In 2023, the USBC began certifying string pinsetters, which are being installed in a growing number of bowling centers because of their reduced cost and maintenance requirements.

Bowling alleys contain long and narrow synthetic or wooden lanes. The number of lanes inside a bowling alley is variable. The Inazawa Grand Bowl in Japan is the largest bowling alley in the world, with 116 lanes.

Human pinsetters were used at bowling alleys to set up the pins, but modern ten-pin bowling alleys have automatic mechanical or string pinsetters.

In 2023, the USBC certified string pinsetters (SPs) without any score adjustment compared to mechanical freefall pinsetters (FFPs), while acknowledging that bowlers have slightly lower averages when using SPs.
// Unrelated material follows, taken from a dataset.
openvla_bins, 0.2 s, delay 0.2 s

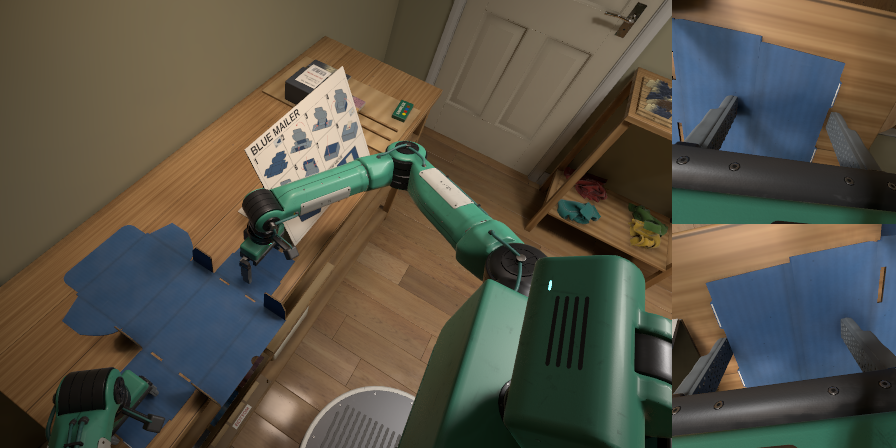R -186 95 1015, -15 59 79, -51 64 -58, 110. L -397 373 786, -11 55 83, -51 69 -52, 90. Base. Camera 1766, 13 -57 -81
String pinsetters are less expensive and easier to maintain, motivating bowling centers to phase them in.

Each lane has an overhead monitor/television screen to display bowling scores and a seating area and tables for dining and socializing.

With a decades-long decline in league participation, modern bowling alleys usually offer other games (often billiard tables, darts and arcade games) and may serve food or beverages, usually via vending machines or an integrated bar or restaurant. Pro shops and party rooms are common.

== Effect of lane characteristics on the game ==

This true-scale diagram shows how a bowling lane has an approach, a foul line, target arrows, downlane markers, and a pin deck. Due to the optical illusion called foreshortening, the lane is more elongated than most people imagine—more than 17 times as long as it is wide.